In an embodiment, the pressure compensation unit comprises a piston acting against a pre-loaded spring, a piston acting against a compressible gas, or a bladder.

In an embodiment, the plug further comprises a connector configured for engagement with an installation tool.

In an embodiment, the plug is a dummy plug for sealing an opening in a production tubing.

In an embodiment, there is provided a production tubing for a petroleum well, comprising a pipe, at least one side pocket mandrel, and at least one plug.
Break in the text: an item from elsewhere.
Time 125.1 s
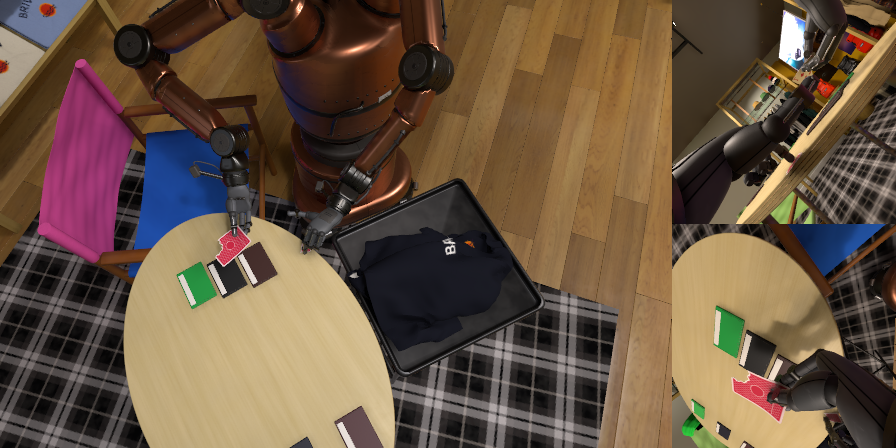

Illustrative embodiments will now be described with reference to the appended figures, in which:

FIGS. 1 and 2 show illustrations of a plug according to an embodiment,

FIGS. 3-5 show schematic illustrations of aspects of the plug,

FIG. 6 shows a plug according to one embodiment,

FIG. 7 shows a plug according to one embodiment,

FIG. 8 shows a plug according to one embodiment, and

FIG. 9 shows a production tubing for a petroleum well.

FIGS. 1 and 2 show a plug 100 for use in a wellbore during petroleum production. The plug 100 has an elongate body 1, a first seal 5 arranged on an outer surface 1a of the elongate body; and a second seal 6 arranged on the outer surface of the elongate body and spaced longitudinally from the first seal. The seals 5 and 6 may be O-rings.

The body 1 comprises a first part 3 and a second part 4, and the first seal 5 is arranged on the first part 3 and the second seal 6 is arranged on the second part 4. The first part 3 is coupled to the second part 4 and movable in relation to the second part 4 in the direction of the longitudinal axis of the body.

The first part 3 forms a back section 20 of the plug 100 and the second part 4 forms a front section 21 of the plug 100. The first part 3 and the second part 4 have substantially circular cross sections 3a,4a (illustrated in FIG. 5), and the cross section 4a of the second part 4 is smaller than the cross section 3a of the first part 3. The plug 100 may comprise a connector 60, configured to be engaged by an installation/intervention tool (not shown), for example a wireline tool for use in a subterranean well.

FIGS. 3-5 show, schematically, further details and aspects of the plug 100.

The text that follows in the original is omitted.